So, when we talk with a computer, we want the computer to better understand us outside of just the words. Which words did we emphasize to indicate what is most important to us? Do we sound happy or frustrated, time crunched, or have time to spare? Is a child, teenager, adult or senior citizen talking with the computer? Did I speak with the system a moment earlier and did it remember where our conversation left off? Was there a lot of noise in the background and, in this case, should the virtual assistant speak louder for me? This is where audio analytics can help bridge this gap by learning the characteristics of our speech and the environment we are communicating in.

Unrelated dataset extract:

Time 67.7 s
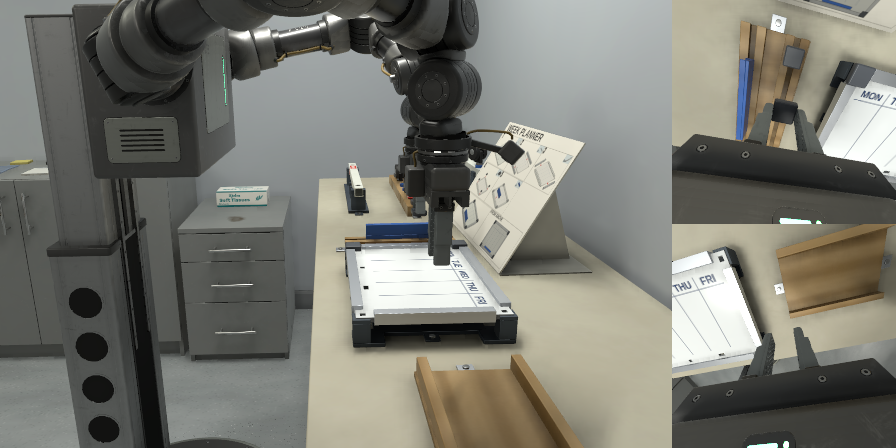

Speech technology has progressed at great speed. For example at IBM, on telephony data, the speech recognition word error rate is quoted 1 to be down to 6.6 percent and is still edging lower. To put this in context, the human word error rate is estimated at around 4 percent. With the goal of providing computers an understanding outside of just the words, our team is pleased to announce the world’s best published results for two technologies: automatic speaker recognition 2, 3 and age estimation 4 from speech. Here we share these exciting results and how they take steps toward our broader goal.

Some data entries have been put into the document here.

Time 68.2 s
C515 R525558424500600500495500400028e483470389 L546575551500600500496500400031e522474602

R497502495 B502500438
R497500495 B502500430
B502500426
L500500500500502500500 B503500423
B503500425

So, what is automatic speaker recognition? It is the capability of automatically recognizing a speaker based on analyzing their voice pattern. It allows a computer to recognize a person who was talking to it earlier so that it may continue the conversation where it left off. Humans do this all the time. One specific task is speaker verification where the system is tasked with answering the question: “Did a particular speaker say the speech in the recording? Yes or No.”
Since 1996, the National Institute of Standards and Technology (NIST) 5 has run public Speaker Recognition Evaluations (SREs) for conversational telephony speech. The good news is that systems since this time have made significant progress. In 2000, the world’s best published speaker verification performance was around the 10 percent Equal Error Rate (EER) mark. Is this a good result? Well, at this operating point given an equal probability of an impostor or target speaker (a statement to keep the scientists happy), it could be said that the system would make a mistake 10 percent of the time. Nowadays, after progress in algorithms and more data, the EER is less than 1 percent. To our knowledge, our team has achieved the best published error rates across the core conditions of the NIST 2010 SRE data (one of the most contested data sets), including 0.59 percent EER for the main telephony speech task 2, 3. This represents exciting times for the technology and there is mounting evidence to suggest that under certain constraints the performance of recent, state-of-the-art systems may have surpassed that of regular human listeners 6,7,8.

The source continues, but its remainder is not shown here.